Vous avez 34 ans, c’est une ascension fulgurante.

Etre ministre de l’Education nationale de son pays à 34 ans, c’est une responsabilité immense que j’accueille avec honneur et humilité. L’école est au cœur de la République. Quand on regarde tous les défis que traverse notre société, on en revient très souvent à l’école.

On parle déjà de vous à Matignon…

Ah bon… (rires). Je suis toujours fasciné par cette propension à faire des plans sur la comète. Je ne pourrais pas être plus heureux qu’à ma tâche au ministère de l’Education nationale et de la Jeunesse.

Votre prédécesseur Pap Ndiaye nommé ambassadeur auprès du Conseil de l’Europe, est-ce vraiment justifié  ?

Avant d’être nommé ministre, Pap Ndiaye a montré à quel point il était engagé pour l’intérêt général.
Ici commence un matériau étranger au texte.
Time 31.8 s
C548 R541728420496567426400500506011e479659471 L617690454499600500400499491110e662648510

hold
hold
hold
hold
Il apportera beaucoup au Conseil de l’Europe.

La grogne des policiers fait débat. Le chef de l’Etat a estimé que nul n’est au-dessus des lois. Tout le monde ne le comprend pas ainsi…
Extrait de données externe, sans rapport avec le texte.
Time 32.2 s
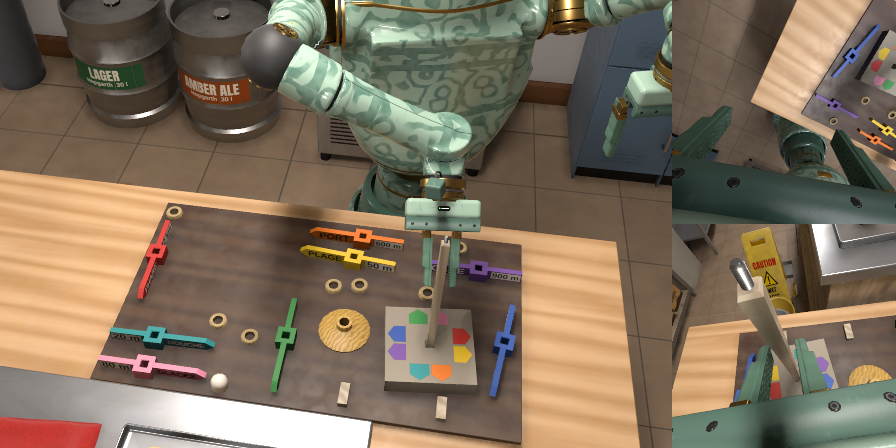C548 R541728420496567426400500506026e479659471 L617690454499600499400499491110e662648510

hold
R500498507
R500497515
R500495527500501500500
L’un de mes combats est le retour d’un plein respect de l’autorité dans l’école de la République. Je le mènerai au service des enseignants, des élèves, des parents. L’autorité, ce sont des règles. Je crois qu’il faut toujours faire attention à ne pas les fragiliser en donnant le sentiment que certains pourraient être au-dessus ou en dessous des lois.

Et clairement  ?

Le Directeur général de la Police nationale est un grand serviteur de l’Etat et le pays sait ce qu’il lui doit. Je n’ai pas compris les mots qu’il a employés sur la détention provisoire. Les policiers font un travail extraordinairement difficile, ils sont quotidiennement en première ligne, souvent provoqués. La République, elle tient par ses piliers : en particulier l’Ecole, la police, la justice. Si l’un d’eux donne le sentiment de remettre en cause la légitimité d’un autre, c’est tout l’édifice qui pourrait s’en trouver fragilisé."